From a man’s mouth you can tell what he is. (Zohar Bamidbar 193)

Passover is a holiday of the mouth. The Hebrew word Pesach can be heard as two words: Peh sach, the speaking mouth. The Passover story of Exodus, liberation and redemption, traces from the mouth, starting with the cries of a people who descended so low in degradation and slavery that all they could muster were groans. Moses then spoke to truth to power, even with his speech impediment, calling Pharaoh to let the people go. And even once the people went free, liberation was not complete until they crossed the sea and sang their Song of the Sea to praise God for their freedom.

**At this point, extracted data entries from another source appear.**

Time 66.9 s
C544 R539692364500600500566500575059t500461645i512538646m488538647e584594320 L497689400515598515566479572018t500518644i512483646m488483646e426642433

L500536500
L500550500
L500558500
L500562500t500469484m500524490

The groan of one so beaten down is the vocalization of a slave. Whether enslaved by a taskmaster, economics, illness or politics, groans alert us to the need for rescue. In our own time, these groans still are heard around the world, in our communities, and perhaps even in our own families. If we turn a deaf ear, then how can we hope for God’s rescue? Passover instructs us to speak up on behalf of those who can only groan, or who are silent entirely.

Like Moses, a brave few resist tyrants and demagogues from the high platform of history.  Their words rail against abuse and rouse the world to change. These have been our modern prophets: Abraham Joshua Heschel, Martin Luther King, Jr. and Reinhold Neibuhr – each rooted in a theological tradition of speech to bring change. But we needn’t be theologians or prophets to amplify the cry for freedom. Passover asks precisely this: hear the groans, speak the call to freedom, release the bound, cut the shackles.

But freedom isn’t just the lack of outward shackle: freedom is incomplete until one offers praise for one’s freedom. When the newly freed people cross through the sea they erupt in song. That’s what the Song of the Sea teaches: freedom is complete only when the inner impulse to express gratitude becomes automatic and free-flowing like an unstoppable geyser.

If our enslaved, impoverished, weary desert ancestors could do it, how about us who are relatively prosperous? In all we have, do we forget that we are not the Creator, the source or energy that manifests this world and all its possibility? Do we speak and sing gratitude for our lives, for what we have, for our freedom to have it? If not, then for our every outward appearance of freedom, inside we too are bound. What’s stopping us?

Passover comes to remind us: we are to experience liberation not “as if” we were there but rather “because” we were there – perhaps because we still are there. If life’s burdens keep us from singing gratitude for what we do have and for our freedom to have it, then inside we’re not fully free. Passover beckons us into this timeless journey of bondage and liberation. We remember the times when we groaned (or still groan) under those burdens. We recall the times when spoke truth to power, when we celebrated our lives with gratitude, so that we can exercise those muscles. Countless millions today groan or are silenced completely. It’s up to us to speak for them and then, step by step, help make the world more free from every oppression that burdens body and spirit.

You can tell a lot about a person by the quality of their speech and how they employ their words. What will come from your mouth this Passover, and after? Use your voice – groan if it’s all you can do. Look for every chance to speak truth to power, stop oppression, free the bound and then let your free-flowing geyser of gratitude flow from you into the world. That’s a path to freedom worth celebrating.

Spread the word.  R’ Evan. (dedicated to Karen Simon).